Polskie MMA

Tymoteusz Świątek: „Nie jestem psychopatą, nie łapię kotów za tylne łapy i nie napie*dalam nimi o lusterka”

Tymoteusz Świątek odpowiada na krytykę, jaka spadła na niego po opublikowaniu doniesień, jakoby zabił małego kota.

Nie milkną echa po doniesieniach, jakoby na przełomie sierpnia i września Tymoteusz Świątek zabił małego kota na posesji swojego ojca, uderzając nim o lusterko auta.

Na byłego zawodnika FEN spłynęła lawina krytyki, a przodował w niej znany z miłości do zwierząt i nienawiści do reszty zawodnik KSW Marcin Różalski, który na swoim profilu na Facebooku w charakterystycznym dla siebie rynsztokowym języku zrugał Świątka, życząc mu śmierci (zakończył swój przekaz słowami „omen ty stara kurwo zdychaj, a jeśli nie zdążysz to do zoba”), za co prawdopodobnie następnie zawieszono jego konto na trzy dni.

Swoje dwa grosze dołożył też Łukasz Jurkowski, który serdecznie życzył śmieciowi Świątkowi, aby się stoczył i karma do niego wróciła.

Do sprawy w końcu odniósł się też główny zainteresowany.

Nie dzwonił on, nie dzwonili dziennikarze.

– powiedział Tymoteusz Świątek, zapytany w rozmowie z Hubertem Kęską z Weszło.com o Różala.

To przykre. Bo co to za problem zdobyć do mnie numer? Pół Polski ma. Nie będę się szarpał z gościem, nie przyjmuję wyzwań na solówki. Siła rąk to nie wszystko. Są młotki, pistolety…

Jestem strasznie zawiedziony tym, co mnie spotkało. Szczególnie, że na razie jestem oskarżony, a nie skazany.

Wedle doniesień prasowych Świątek przyznał się do wszystkiego, ale przekonuje, że to wynik nieporozumienia.

Zostałem wprowadzony w błąd. Policjant zapewniał, że załatwimy sprawę na posterunku. Że to drobnostka. Miałem się przyznać, dostać błyskawicznie wyrok i dziękuję. Cztery miesiące w zawieszeniu na dwa lata, do widzenia.

– powiedział.

Zrobiłem to przez przypadek. Koty chowają się tam gdzie jest ciepło. Ten schował się pod silnikiem.

Była awantura, poszarpaliśmy się z ojcem. Wzburzony wsiadłem do samochodu, wrzuciłem wsteczny i… niestety. Nie zauważyłem go. Strasznie żałuję tego kotka, nigdy świadomie nie zabiłbym zwierzęcia, nigdy bym się nad nim nie znęcał. Ojciec wkręcił chory temat, kurewsko mi nabruździł.

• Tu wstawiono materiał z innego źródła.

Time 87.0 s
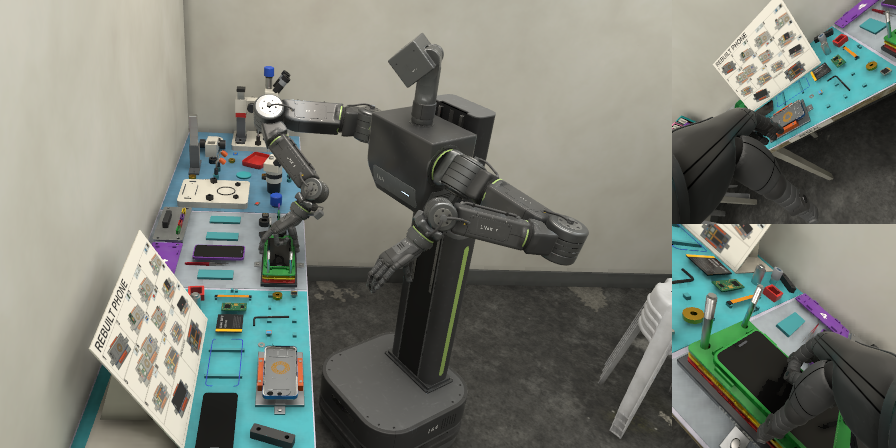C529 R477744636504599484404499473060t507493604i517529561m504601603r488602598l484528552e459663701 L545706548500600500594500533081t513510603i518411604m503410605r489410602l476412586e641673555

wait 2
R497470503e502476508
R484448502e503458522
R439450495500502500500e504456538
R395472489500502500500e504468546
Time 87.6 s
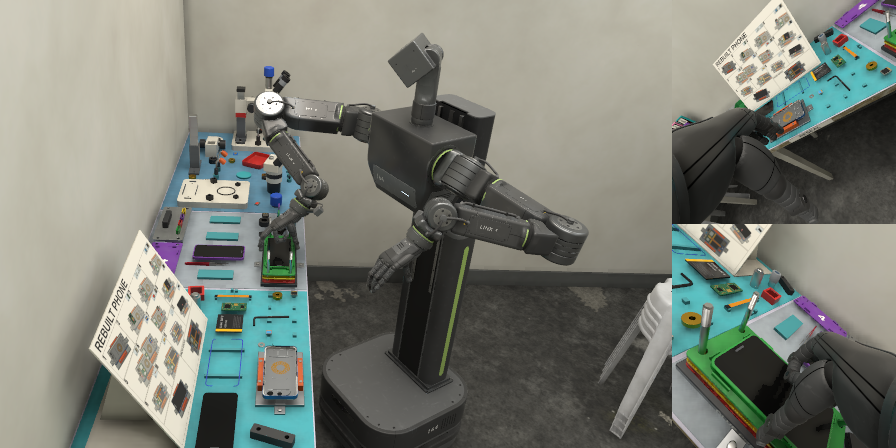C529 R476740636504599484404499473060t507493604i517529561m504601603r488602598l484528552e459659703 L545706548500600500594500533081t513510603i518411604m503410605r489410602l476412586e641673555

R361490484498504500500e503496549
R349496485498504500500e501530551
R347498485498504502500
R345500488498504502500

Nie jestem psychopatą. Nie łapię kotów za tylne łapy i nie napierdalam nimi o lusterka.

Świątek przyznał, że najwięcej zawdzięcza Dawidowi Ozdobie, który w najtrudniejszych chwilach pożyczył mu bezzwrotnie 20 tys. zł, które młodzian jednak spłacił. Po aferze rozmawiał też z Maciejem Glabusem oraz Tomaszem Knapem, którzy skontaktowali się z nim, żeby zapytać, jak to wszystko wyglądało naprawdę.

Wiesz co jest, kurwa, najgorsze? Nikt nie pisze w mediach, że zapłaciłem matce za rozwód.

– powiedział Świątek.

Nikt nie pisze, że kupiłem braciom książki do szkoły. Że bojąc się o młodszego trzy dni temu zamontowałem klapę do studni. Że pomagam matce, wożę węgiel. Piszą, że bestialsko zajebałem kota, że pobiłem starego. A dlaczego mu najebałem? Bo matka miała sine oko, bo powybijał jej zęby. To nikogo nie obchodzi! Zawsze jestem ten zły.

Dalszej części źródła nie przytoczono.